The promotion and support of a museum of maritime history is not the same thing as promoting and supporting the maritime industry itself, which is what the Cittaslow principles actually call for.
You have to remember that Cowichan Bay as it looks today, is a rather recent invention. It was traditionally an industrial town with a diverse and broadly based income structure. It was hardly it’s current incarnation of a lightly gentrified tourist haven. Yet Cittaslow principles are for everyone’s benefit, not just for those who operate restaurants, coffee shops, bakeries, gift boutiques and guest houses. All the community’s traditional local trades and occupations fall under Cittaslow protection and application of the seven principles. You either are, or are not a Cittaslow community. You can’t pick some principles to embrace and leave out a host of others.
Still, some citizens, many of whom have their lifetime’s work already behind them, think that the suppression of our traditional industries and thereby the financial suppression of our young people, is just fine.
Our community is in danger of losing touch with it’s past identity and suffers an increasing inability to develop in a sensible, sustainable manner. We have been regressing in fact, not moving forward. There is only so much room for coffee shops, restaurants, bakeries and guest houses here in Cowichan Bay. It has become, if anything not a bedroom community, but a dining room community. If Cowichan Bay is ever to aspire to more than merely catering to visitors who come more often in fair weather than foul, there must be a more diverse financial base on which to build.
We ought to follow the Cittaslow guidelines and strive to protect traditional ways and forms of making a living here, even if they don’t exactly mesh with the plans of those who would turn our Bay into a second Steveston.
A reasonable mix of both service industry and light industry is needed to give a sure financial footing. Properly done, bearing in mind the ecologically responsible principles as outlined in the Cittaslow Charter, the two can work together and indeed, compliment one-another. This co-operation then providing the jobs and opportunity that will attract young working artisans of all sorts once more to this community.

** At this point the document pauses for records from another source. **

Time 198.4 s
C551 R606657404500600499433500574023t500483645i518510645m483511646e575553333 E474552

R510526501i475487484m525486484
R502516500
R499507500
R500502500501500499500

It must be remembered that currently, it is nearly impossible for the average young person to work in Cowichan Bay and expect to buy or even rent a home in the same local neighborhood he or she may have grown up in, such is the gap between tourist and service industry based earnings and the cost of local real-estate. These are the very people we need to attract in order to secure a vibrant community in years to come.
So in the end what does Cittaslow mean to Cowichan Bay? Is it a series of principles designed to ensure a decent standard of living for all the community’s inhabitants, both the land based and the waterborne? Will it foster a climate for generating opportunities to live, work and reside in this community with dignity? Is Cittaslow something we can embrace as our guide to a prosperous yet socially and environmentally responsible future?
Or is it just another clever marketing campaign aimed at attracting and soothing the tourists, for the benefit of a select few business owners and their local, and not so local suppliers?
Finally, I’d like to leave you with this as a thought: From the announcement of the Cittaslow Annual General Meeting this year, and ask you the question: “When all is said and done, what exactly is Cittaslow after all, and why do we find it so difficult to follow it’s simple rules?”